In conclusion, the comprehensive petrophysical analysis and evaluation of the Abu Madi Formation in the Baltim gas field reveal significant hydrocarbon potential across the studied wells. The petrophysical characteristics studied through wire-line logs and core data provide valuable insights into the reservoir’s quality and distribution.

  1. 1.

    Reservoir characteristics The net pay thickness in the Abu Madi Formation varies across the wells, with BE-1 having approximately 46 m, BE-2 at 28 m, BE-3 at 40 m, BN-1 at 61 m, and BN-2 at 6 m. These substantial pay intervals suggest the presence of considerable hydrocarbon accumulations within the formation.

  2. 2.

    Effective porosity The average effective porosity falls within the range of 15% to 21%, which is indicative of good reservoir quality. Higher effective porosity values are particularly notable in BE-3, suggesting favorable petrophysical performance in that well.

  3. 3.

    Shale volume The shale volume (Vsh) ranges from 1 to 22%. Lower shale volume, as observed in the central portion of the paleo Valley, contributes to better petrophysical quality and performance, making it a promising area for future exploration and development.

  4. 4.

    Hydrocarbon saturation Hydrocarbon saturation varies from 40 to 60% in the studied wells, further indicating the presence of commercial hydrocarbon accumulations. Gas saturation of around 60% in BN-2 is noteworthy, though it is accompanied by higher water saturation.

  5. 5.

    Pressure data Pressure data analysis reveals that the wells contain gas condensate, as indicated by pressure gradients ranging from 0.06 to 0.12 psi/ft. These pressure gradients align well with the litho-saturation models and are supported by production data from DSTs, reinforcing the assessment of the gas-condensate nature of the reservoir.

  6. 6.

    Future prospects The central portion of the paleo Valley emerges as a highly promising area for future exploration and development due to the presence of thicker Abu Madi sandstone intervals with higher average effective porosity and lower shale volume. Additionally, the southern part of the gas field, characterized by a low depletion rate as evident from pressure plots, remains favorable for ongoing production.

  7. 7.

    Consistency with core and pressure data It is important to highlight that the petrophysical analysis results align consistently with core data and pressure data, providing a robust basis for the assessment of the Abu Madi Formation’s hydrocarbon potential.

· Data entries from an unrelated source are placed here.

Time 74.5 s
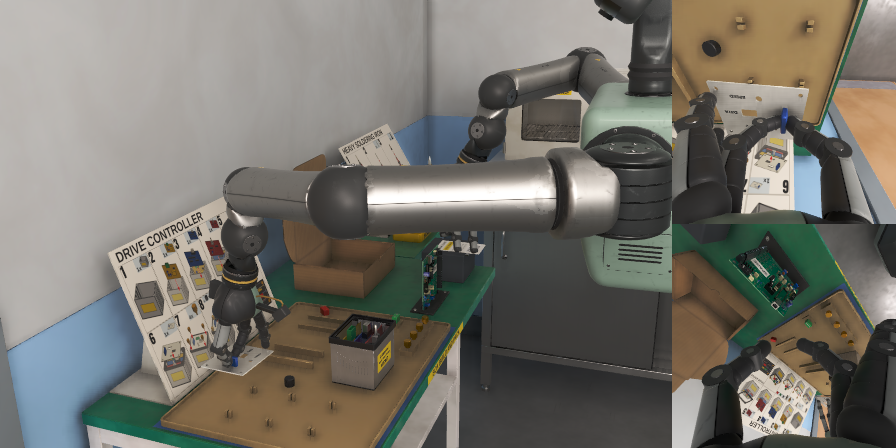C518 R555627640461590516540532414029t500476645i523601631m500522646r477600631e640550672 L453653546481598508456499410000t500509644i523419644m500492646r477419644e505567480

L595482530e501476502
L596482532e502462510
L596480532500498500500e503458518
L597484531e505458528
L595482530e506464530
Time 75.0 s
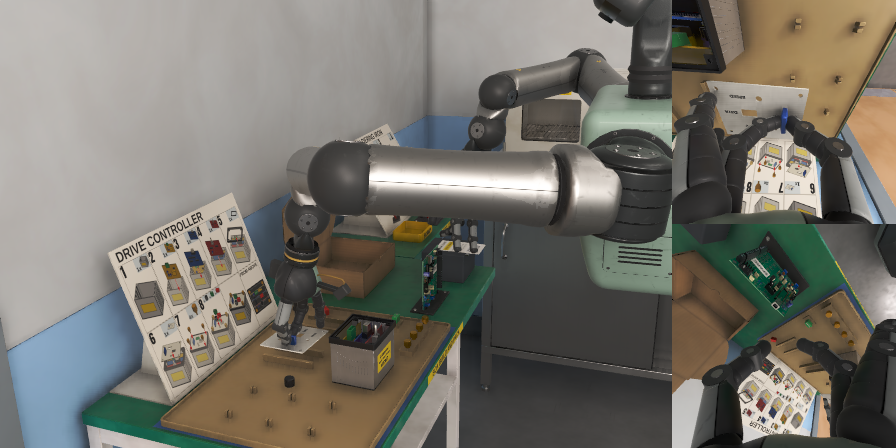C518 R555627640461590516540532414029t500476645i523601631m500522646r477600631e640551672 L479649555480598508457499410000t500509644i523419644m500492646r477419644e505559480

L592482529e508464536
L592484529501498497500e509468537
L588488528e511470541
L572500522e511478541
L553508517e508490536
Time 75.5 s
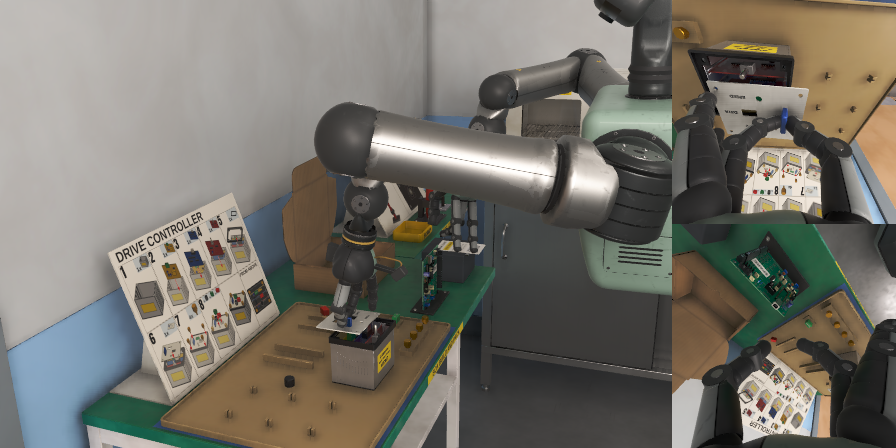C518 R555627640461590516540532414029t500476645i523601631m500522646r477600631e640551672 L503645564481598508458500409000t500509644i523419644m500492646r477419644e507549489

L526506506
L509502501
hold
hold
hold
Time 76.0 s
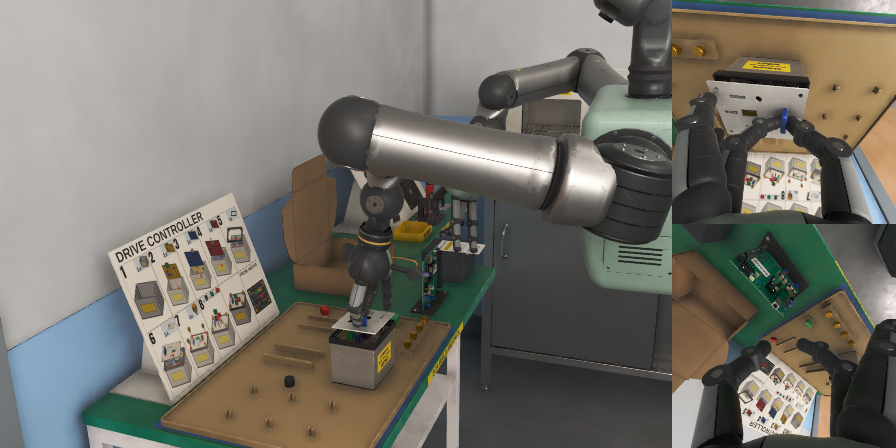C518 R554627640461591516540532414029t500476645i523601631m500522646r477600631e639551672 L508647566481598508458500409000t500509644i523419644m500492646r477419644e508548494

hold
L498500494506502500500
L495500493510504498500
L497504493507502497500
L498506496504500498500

In summary, the combination of petrophysical analysis, core data, and pressure data strongly supports the conclusion that the Abu Madi Formation within the Baltim gas field possesses substantial hydrocarbon potential. The findings indicate favorable reservoir characteristics, making it a promising area for further exploration, development, and continued hydrocarbon production.